Khan, o estudioso do ISSI, disse que a posição da China não deveria ditar a do Paquistão.

“Se a China tomou a decisão de não participar na cimeira pelas suas próprias razões, isso não significa que o Paquistão deva seguir o exemplo se não cumprir os seus interesses”, disse ele.

Humayun, o estudioso da Universidade Tufts, disse que se o Paquistão eventualmente decidir não participar na cimeira, essa decisão não deverá afectar os seus laços com o Ocidente.

“Se o Paquistão decidir não participar, em princípio, isso não deverá impactar as relações com a União Europeia ou com os EUA, que deveriam compreender que os países do Sul Global (incluindo a Índia) têm um conjunto independente de compulsões pelas quais estão a navegar, e prerrogativas como países soberanos”, disse ele.

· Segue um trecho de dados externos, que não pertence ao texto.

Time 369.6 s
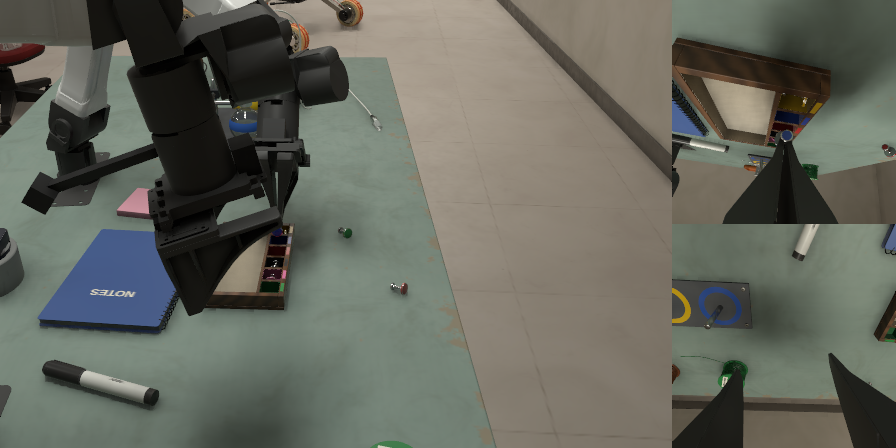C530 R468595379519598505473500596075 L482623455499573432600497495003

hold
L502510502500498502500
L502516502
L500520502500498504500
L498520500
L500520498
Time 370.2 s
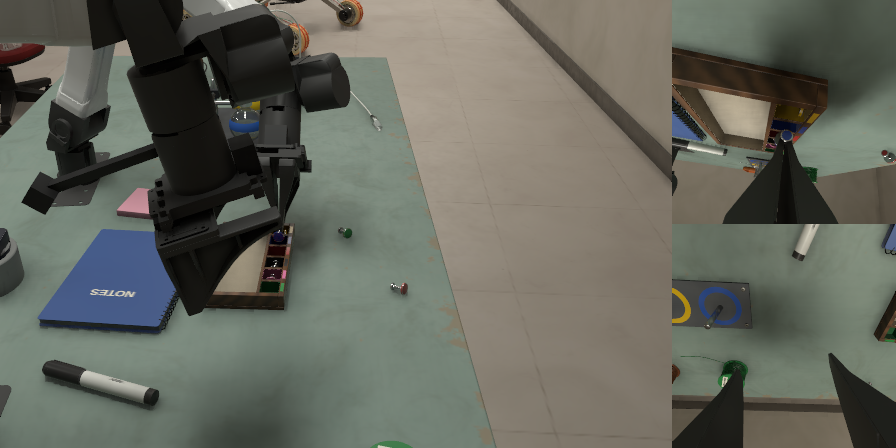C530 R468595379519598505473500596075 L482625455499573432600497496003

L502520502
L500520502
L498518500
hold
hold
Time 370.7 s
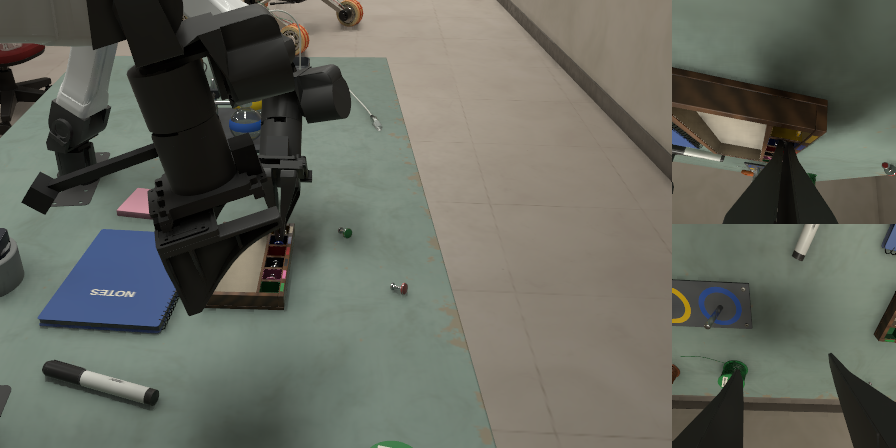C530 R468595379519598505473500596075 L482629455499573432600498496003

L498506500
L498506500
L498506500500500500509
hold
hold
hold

Khan, o analista do ISSI, disse que se o Paquistão se mantiver longe de Lucerna, é pouco provável que essa decisão tenha consequências económicas numa altura em que precisa da assistência do Fundo Monetário Internacional (FMI), onde os EUA exercem grande influência.

“Não há dúvida de que o Paquistão precisa desesperadamente de assistência económica de parceiros e aliados, bem como do FMI. No entanto, não acredito que terá grandes repercussões económicas para o Paquistão se este decidir não participar”, disse ele.